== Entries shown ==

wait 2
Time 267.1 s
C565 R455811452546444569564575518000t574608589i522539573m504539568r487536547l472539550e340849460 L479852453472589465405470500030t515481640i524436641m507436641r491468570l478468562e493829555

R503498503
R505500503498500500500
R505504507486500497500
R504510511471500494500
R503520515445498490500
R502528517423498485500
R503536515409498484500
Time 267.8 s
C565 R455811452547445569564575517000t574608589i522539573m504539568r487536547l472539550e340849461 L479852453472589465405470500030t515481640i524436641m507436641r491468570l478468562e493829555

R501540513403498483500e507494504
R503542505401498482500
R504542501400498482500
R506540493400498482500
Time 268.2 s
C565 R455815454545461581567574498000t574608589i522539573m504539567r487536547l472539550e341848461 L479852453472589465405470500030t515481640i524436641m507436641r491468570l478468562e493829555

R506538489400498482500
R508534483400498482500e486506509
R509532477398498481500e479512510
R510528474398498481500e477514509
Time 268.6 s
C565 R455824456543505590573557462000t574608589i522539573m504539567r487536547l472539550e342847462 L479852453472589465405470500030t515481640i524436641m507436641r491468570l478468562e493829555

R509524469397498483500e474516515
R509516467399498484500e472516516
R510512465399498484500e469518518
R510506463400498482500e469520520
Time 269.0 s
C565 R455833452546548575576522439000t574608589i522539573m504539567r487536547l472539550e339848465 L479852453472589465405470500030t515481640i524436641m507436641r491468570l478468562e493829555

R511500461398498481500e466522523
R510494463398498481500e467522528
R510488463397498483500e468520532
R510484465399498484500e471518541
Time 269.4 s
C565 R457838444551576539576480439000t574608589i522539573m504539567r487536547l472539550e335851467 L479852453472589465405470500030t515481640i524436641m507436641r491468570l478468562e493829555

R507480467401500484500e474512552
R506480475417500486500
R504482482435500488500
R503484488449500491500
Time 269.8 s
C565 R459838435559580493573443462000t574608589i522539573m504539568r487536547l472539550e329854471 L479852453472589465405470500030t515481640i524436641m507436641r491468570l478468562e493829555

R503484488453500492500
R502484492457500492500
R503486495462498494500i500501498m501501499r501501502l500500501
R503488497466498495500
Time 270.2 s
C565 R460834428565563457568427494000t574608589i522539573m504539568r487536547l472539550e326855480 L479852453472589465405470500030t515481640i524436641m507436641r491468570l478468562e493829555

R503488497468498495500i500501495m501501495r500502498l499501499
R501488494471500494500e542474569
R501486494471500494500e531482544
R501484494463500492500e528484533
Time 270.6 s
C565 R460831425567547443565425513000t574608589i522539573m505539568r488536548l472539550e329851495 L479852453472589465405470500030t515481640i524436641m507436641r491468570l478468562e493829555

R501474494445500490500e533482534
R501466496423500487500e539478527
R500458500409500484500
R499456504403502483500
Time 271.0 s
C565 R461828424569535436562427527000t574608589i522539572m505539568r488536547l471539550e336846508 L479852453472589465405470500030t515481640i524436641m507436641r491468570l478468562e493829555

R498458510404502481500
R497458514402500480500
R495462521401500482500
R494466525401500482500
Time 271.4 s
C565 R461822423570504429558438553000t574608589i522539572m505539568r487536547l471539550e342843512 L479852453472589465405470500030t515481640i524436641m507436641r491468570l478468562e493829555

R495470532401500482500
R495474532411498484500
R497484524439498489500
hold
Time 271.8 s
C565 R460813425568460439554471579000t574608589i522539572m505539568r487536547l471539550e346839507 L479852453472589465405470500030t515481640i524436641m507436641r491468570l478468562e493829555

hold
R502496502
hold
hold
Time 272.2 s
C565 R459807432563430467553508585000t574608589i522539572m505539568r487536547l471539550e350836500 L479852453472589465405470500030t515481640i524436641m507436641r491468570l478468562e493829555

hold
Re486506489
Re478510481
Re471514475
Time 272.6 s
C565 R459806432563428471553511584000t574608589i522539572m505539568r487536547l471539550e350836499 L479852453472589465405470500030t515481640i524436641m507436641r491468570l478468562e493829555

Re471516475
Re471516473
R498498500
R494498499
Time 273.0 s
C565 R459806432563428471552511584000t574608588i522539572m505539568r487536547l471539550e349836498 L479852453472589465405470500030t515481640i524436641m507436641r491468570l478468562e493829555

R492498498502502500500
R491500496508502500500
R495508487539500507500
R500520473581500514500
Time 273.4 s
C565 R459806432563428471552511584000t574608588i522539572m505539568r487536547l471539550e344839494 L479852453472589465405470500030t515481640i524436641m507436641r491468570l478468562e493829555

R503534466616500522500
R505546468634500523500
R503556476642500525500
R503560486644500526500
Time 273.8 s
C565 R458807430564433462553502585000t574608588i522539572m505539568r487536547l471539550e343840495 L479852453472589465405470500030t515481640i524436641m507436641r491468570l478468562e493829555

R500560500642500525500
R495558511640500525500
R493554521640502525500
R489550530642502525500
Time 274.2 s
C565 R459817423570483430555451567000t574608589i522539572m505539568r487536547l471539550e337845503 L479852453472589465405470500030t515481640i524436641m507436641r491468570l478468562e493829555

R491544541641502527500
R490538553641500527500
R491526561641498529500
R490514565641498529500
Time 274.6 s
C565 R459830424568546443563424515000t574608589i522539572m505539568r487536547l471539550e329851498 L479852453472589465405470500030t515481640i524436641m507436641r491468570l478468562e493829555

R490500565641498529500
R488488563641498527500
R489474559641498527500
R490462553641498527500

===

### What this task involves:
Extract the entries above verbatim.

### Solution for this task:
wait 2
Time 267.1 s
C565 R455811452546444569564575518000t574608589i522539573m504539568r487536547l472539550e340849460 L479852453472589465405470500030t515481640i524436641m507436641r491468570l478468562e493829555

R503498503
R505500503498500500500
R505504507486500497500
R504510511471500494500
R503520515445498490500
R502528517423498485500
R503536515409498484500
Time 267.8 s
C565 R455811452547445569564575517000t574608589i522539573m504539568r487536547l472539550e340849461 L479852453472589465405470500030t515481640i524436641m507436641r491468570l478468562e493829555

R501540513403498483500e507494504
R503542505401498482500
R504542501400498482500
R506540493400498482500
Time 268.2 s
C565 R455815454545461581567574498000t574608589i522539573m504539567r487536547l472539550e341848461 L479852453472589465405470500030t515481640i524436641m507436641r491468570l478468562e493829555

R506538489400498482500
R508534483400498482500e486506509
R509532477398498481500e479512510
R510528474398498481500e477514509
Time 268.6 s
C565 R455824456543505590573557462000t574608589i522539573m504539567r487536547l472539550e342847462 L479852453472589465405470500030t515481640i524436641m507436641r491468570l478468562e493829555

R509524469397498483500e474516515
R509516467399498484500e472516516
R510512465399498484500e469518518
R510506463400498482500e469520520
Time 269.0 s
C565 R455833452546548575576522439000t574608589i522539573m504539567r487536547l472539550e339848465 L479852453472589465405470500030t515481640i524436641m507436641r491468570l478468562e493829555

R511500461398498481500e466522523
R510494463398498481500e467522528
R510488463397498483500e468520532
R510484465399498484500e471518541
Time 269.4 s
C565 R457838444551576539576480439000t574608589i522539573m504539567r487536547l472539550e335851467 L479852453472589465405470500030t515481640i524436641m507436641r491468570l478468562e493829555

R507480467401500484500e474512552
R506480475417500486500
R504482482435500488500
R503484488449500491500
Time 269.8 s
C565 R459838435559580493573443462000t574608589i522539573m504539568r487536547l472539550e329854471 L479852453472589465405470500030t515481640i524436641m507436641r491468570l478468562e493829555

R503484488453500492500
R502484492457500492500
R503486495462498494500i500501498m501501499r501501502l500500501
R503488497466498495500
Time 270.2 s
C565 R460834428565563457568427494000t574608589i522539573m504539568r487536547l472539550e326855480 L479852453472589465405470500030t515481640i524436641m507436641r491468570l478468562e493829555

R503488497468498495500i500501495m501501495r500502498l499501499
R501488494471500494500e542474569
R501486494471500494500e531482544
R501484494463500492500e528484533
Time 270.6 s
C565 R460831425567547443565425513000t574608589i522539573m505539568r488536548l472539550e329851495 L479852453472589465405470500030t515481640i524436641m507436641r491468570l478468562e493829555

R501474494445500490500e533482534
R501466496423500487500e539478527
R500458500409500484500
R499456504403502483500
Time 271.0 s
C565 R461828424569535436562427527000t574608589i522539572m505539568r488536547l471539550e336846508 L479852453472589465405470500030t515481640i524436641m507436641r491468570l478468562e493829555

R498458510404502481500
R497458514402500480500
R495462521401500482500
R494466525401500482500
Time 271.4 s
C565 R461822423570504429558438553000t574608589i522539572m505539568r487536547l471539550e342843512 L479852453472589465405470500030t515481640i524436641m507436641r491468570l478468562e493829555

R495470532401500482500
R495474532411498484500
R497484524439498489500
hold
Time 271.8 s
C565 R460813425568460439554471579000t574608589i522539572m505539568r487536547l471539550e346839507 L479852453472589465405470500030t515481640i524436641m507436641r491468570l478468562e493829555

hold
R502496502
hold
hold
Time 272.2 s
C565 R459807432563430467553508585000t574608589i522539572m505539568r487536547l471539550e350836500 L479852453472589465405470500030t515481640i524436641m507436641r491468570l478468562e493829555

hold
Re486506489
Re478510481
Re471514475
Time 272.6 s
C565 R459806432563428471553511584000t574608589i522539572m505539568r487536547l471539550e350836499 L479852453472589465405470500030t515481640i524436641m507436641r491468570l478468562e493829555

Re471516475
Re471516473
R498498500
R494498499
Time 273.0 s
C565 R459806432563428471552511584000t574608588i522539572m505539568r487536547l471539550e349836498 L479852453472589465405470500030t515481640i524436641m507436641r491468570l478468562e493829555

R492498498502502500500
R491500496508502500500
R495508487539500507500
R500520473581500514500
Time 273.4 s
C565 R459806432563428471552511584000t574608588i522539572m505539568r487536547l471539550e344839494 L479852453472589465405470500030t515481640i524436641m507436641r491468570l478468562e493829555

R503534466616500522500
R505546468634500523500
R503556476642500525500
R503560486644500526500
Time 273.8 s
C565 R458807430564433462553502585000t574608588i522539572m505539568r487536547l471539550e343840495 L479852453472589465405470500030t515481640i524436641m507436641r491468570l478468562e493829555

R500560500642500525500
R495558511640500525500
R493554521640502525500
R489550530642502525500
Time 274.2 s
C565 R459817423570483430555451567000t574608589i522539572m505539568r487536547l471539550e337845503 L479852453472589465405470500030t515481640i524436641m507436641r491468570l478468562e493829555

R491544541641502527500
R490538553641500527500
R491526561641498529500
R490514565641498529500
Time 274.6 s
C565 R459830424568546443563424515000t574608589i522539572m505539568r487536547l471539550e329851498 L479852453472589465405470500030t515481640i524436641m507436641r491468570l478468562e493829555

R490500565641498529500
R488488563641498527500
R489474559641498527500
R490462553641498527500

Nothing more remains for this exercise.